Ambiente in Calabria, Greco: «C’è un’assenza di strategia lungimirante»

L’ex assessore regionale parla di depurazione, ciclo di rifiuti e tutela del territorio: «Non c’è un problema di risorse, ma di capacità gestionale»

Pubblicato il: 14/08/2021 – 7:10
di Roberto De Santo
Ambiente in Calabria, Greco: «C’è un’assenza di strategia lungimirante»
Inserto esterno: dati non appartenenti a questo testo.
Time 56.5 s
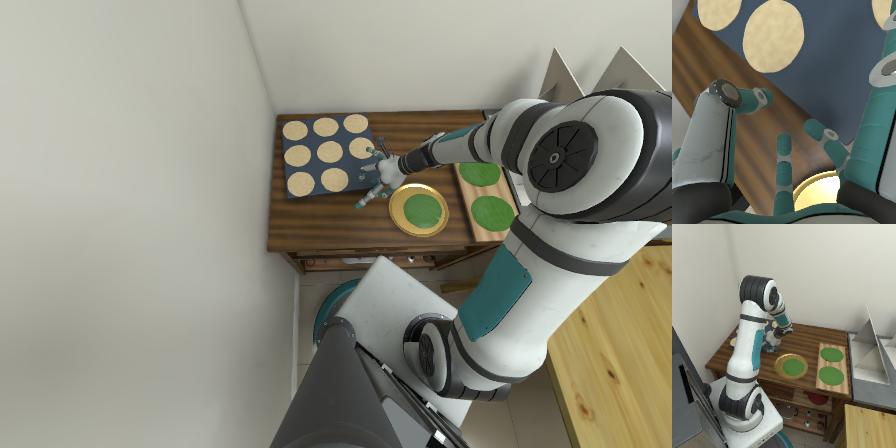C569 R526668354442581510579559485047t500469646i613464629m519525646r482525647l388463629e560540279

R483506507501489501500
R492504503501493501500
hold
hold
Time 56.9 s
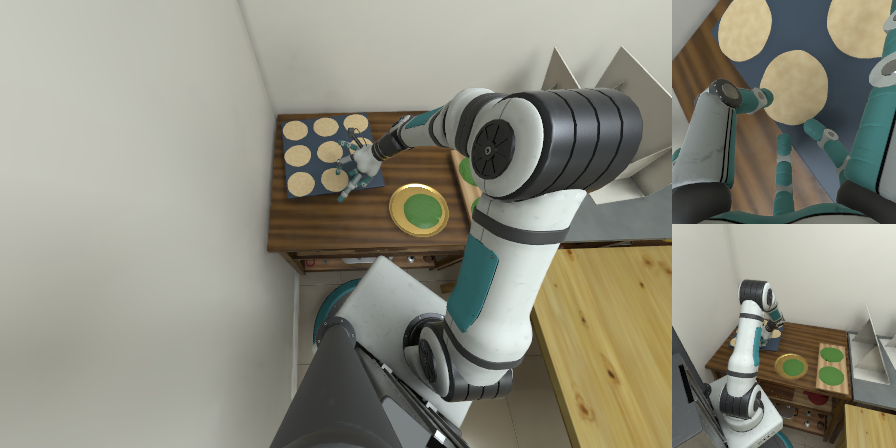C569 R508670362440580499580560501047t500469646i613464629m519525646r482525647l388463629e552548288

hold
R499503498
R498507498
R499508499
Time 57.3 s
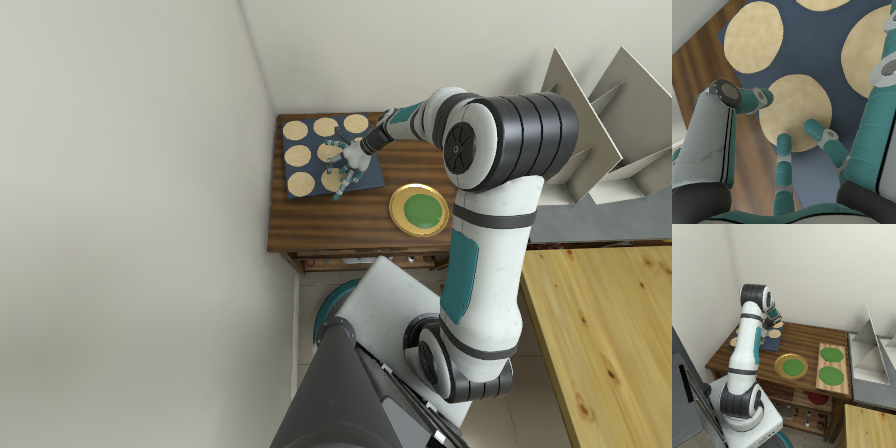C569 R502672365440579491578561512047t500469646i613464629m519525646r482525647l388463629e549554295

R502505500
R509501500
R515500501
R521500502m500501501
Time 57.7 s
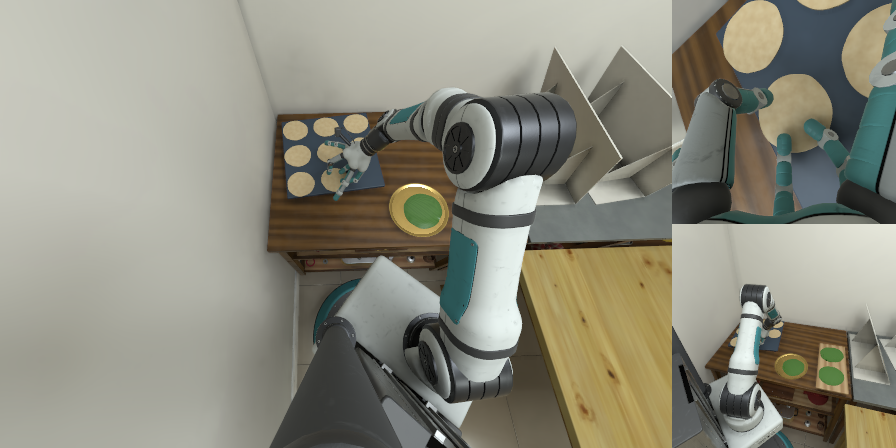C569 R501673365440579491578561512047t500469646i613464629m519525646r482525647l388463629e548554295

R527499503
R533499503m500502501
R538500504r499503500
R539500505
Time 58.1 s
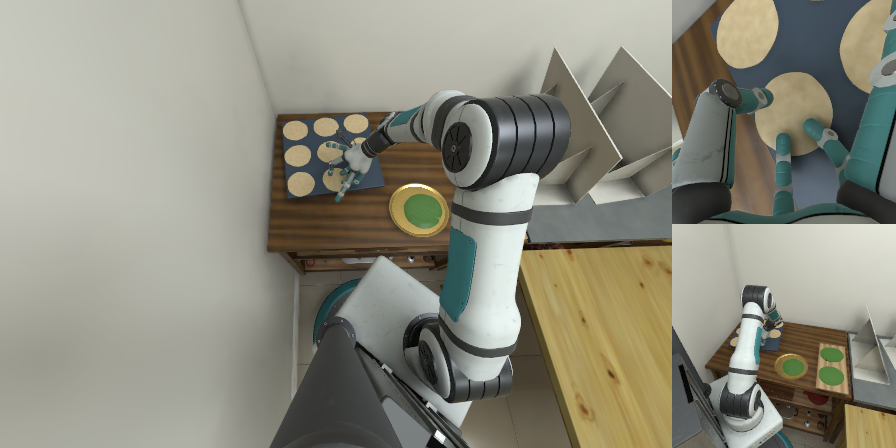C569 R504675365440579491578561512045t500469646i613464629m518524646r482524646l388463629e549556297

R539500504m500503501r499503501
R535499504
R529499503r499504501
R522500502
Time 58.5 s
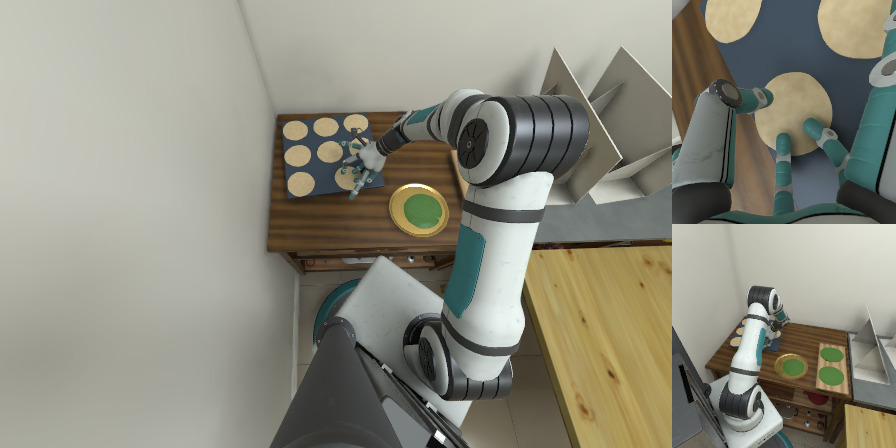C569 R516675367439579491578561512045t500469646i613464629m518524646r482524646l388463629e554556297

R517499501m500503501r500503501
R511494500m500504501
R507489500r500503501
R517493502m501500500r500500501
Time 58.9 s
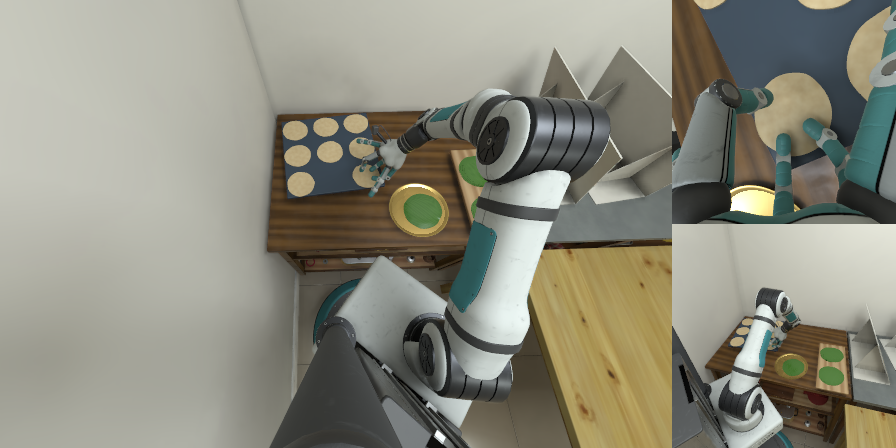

CATANZARO Assenza di strategia lungimirante, incapacità di gestire correttamente le risorse e “miopia” politica. Sono questi i mali che non hanno permesso alla Calabria di fare quel salto di qualità nella tutela dell’ambiente e nel corretto funzionamento del sistema della depurazione delle acque reflue così come di quello del ciclo dei rifiuti. Lacune che hanno lasciato inerme il territorio davanti alle devastazioni inflitte dai roghi e dalle esondazioni. Oltre all’inquinamento marino. Mette in fila questi limiti Silvio Greco, biologo marino, direttore della sede calabrese e romana della Stazione Zoologica Anton Dohrn e direttore del laboratorio di sostenibilità ambientale e economia circolare dell’Università di Scienze Gastronomiche di Pollenzo, in provincia di Cuneo, ed ex assessore regionale all’Ambiente della Calabria. E sulle somme in arrivo dal Piano nazionale di ripresa e resilienza (Pnrr) per la regione anche per la depurazione sottolinea: «In Calabria non c’è mai stato un problema di mancanza di fondi». Secondo Greco «occorre gestire bene e in trasparenza quelle risorse».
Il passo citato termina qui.